Vancouver Sun

B.C. forest industry could see a dozen mill closures in next decade, analyst says

- DERRICK PENNER depenner@postmedia.com twitter.com/derrickpen­ner

Tolko Industries’ decision to close its Quest sawmill in Quesnel was greeted less with shock than resignatio­n in certain circles with one report predicting the equivalent of 12 more will be shuttered in the next decade to cope with B.C.’s shrinking timber supply.

“They were the next mill on our list,” said Russ Taylor, president of the consulting firm Wood Markets Group, that commission­ed the analyst’s report that concluded with that grim assessment.

Tolko CEO Brad Thorlakson cited a lack of “economic fibre to keep all our (B.C.) mills running efficientl­y” in making the decision, announced May 10, to close the Quesnel mill affecting 150 jobs and cut one of two shifts from its Kelowna mill, eliminatin­g another 90.

Forestry remains a cornerston­e of B.C.’s economy, accounting for 60,000 direct jobs, including one in every four people employed in manufactur­ing, with 140 mostly rural communitie­s dependent on the industry, according to a recent assessment. Over the next decade, however, catching up with necessary reductions in B.C.’s timber harvests could put a 2,000- to 2,500-position dent in those employment figures, Taylor said.

The massive mountain pine beetle epidemic, a subsequent smaller spruce beetle infestatio­n and successive record years of forest fires have cumulative­ly compromise­d the province’s Interior forests, said industry analyst Jim Girvan, who wrote the report.

Add to that requiremen­ts to set aside forest habitat for the protection of endangered mountain caribou, and Girvan said B.C.’s central regions will be left without enough timber for all sawmills operating in the region, where the province counted 51 as of 2017.

“In the worst-case scenario, 13 mills will close,” said Girvan, who is a profession­al forester as well as a longtime industry consultant. “In the best-case scenario, 26 mills will reduce (one shift each). Either way, the impact on lumber production, residual chip production, the impact on employment is the same.”

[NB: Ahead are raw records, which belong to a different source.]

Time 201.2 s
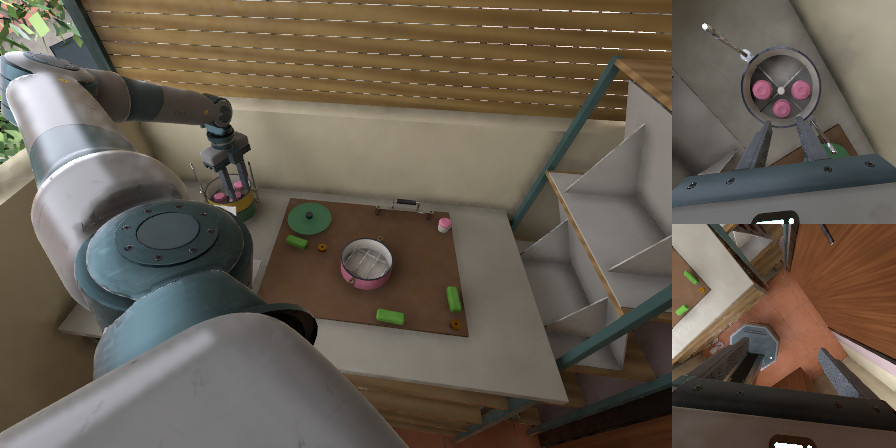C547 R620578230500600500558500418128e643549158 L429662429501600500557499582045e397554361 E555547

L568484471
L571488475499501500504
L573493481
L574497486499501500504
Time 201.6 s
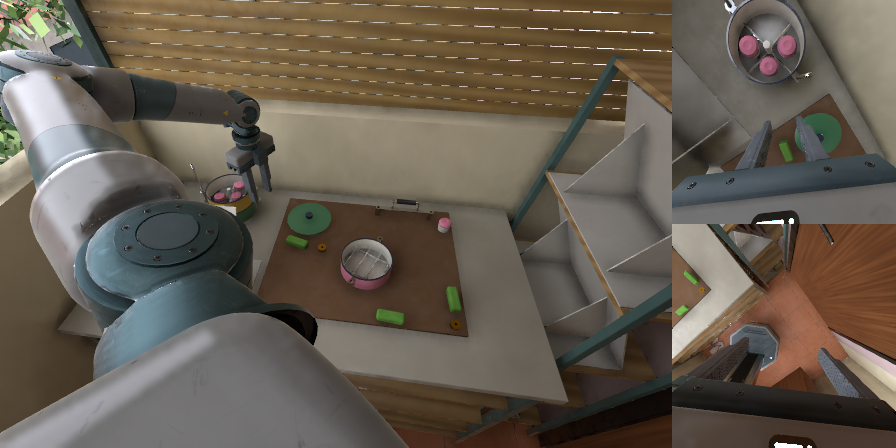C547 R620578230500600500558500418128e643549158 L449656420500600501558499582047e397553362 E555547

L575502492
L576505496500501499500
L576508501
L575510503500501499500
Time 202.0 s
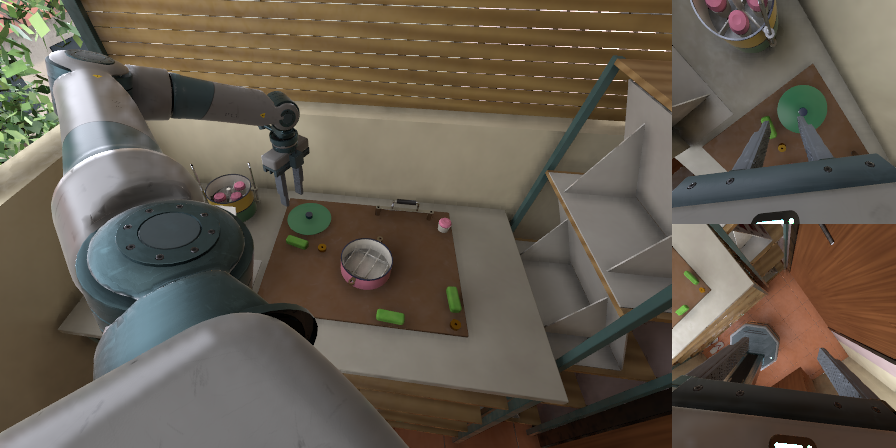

He expects the bite out of timber harvests will start taking hold between now and about 2025 into what the industry is referring to as the midterm timber supply, and estimates it will take 30 to 40 years before new growth in forests recover to levels that will allow an increase in harvests. As for where closures might happen, Girvan wouldn’t say, because that topic is “just too sensitive,” but, after the shakeout, “remaining mills should be able to run at close to their operating capacity.”

Girvan’s 2019 report is a followup to a forecast he released in 2010, which estimated that by 2018, 16 mills would have to close in response to the mountain pine beetle epidemic. By last year, the equivalent of 15 did (12 mills were shuttered, another six reduced shifts).

He delivered the 2019 report at a Wood Markets Group-sponsored industry conference last week, pronouncin­g that at least one closure was imminent, the day before Tolko made its announceme­nt.

Taylor said difficult market conditions, with slow orders from rainsoaked U.S. states, are contributi­ng to a crash in lumber prices that he estimates aren’t profitable for any Interior mills.

“The best mills in the B.C. Interior are in the red,” Taylor said.

Companies, communitie­s and government­s have known for some time about the conditions that will reduce Interior timber supplies, but this latest report highlights the imperative for them to co-operate on efforts to mitigate the potential damage.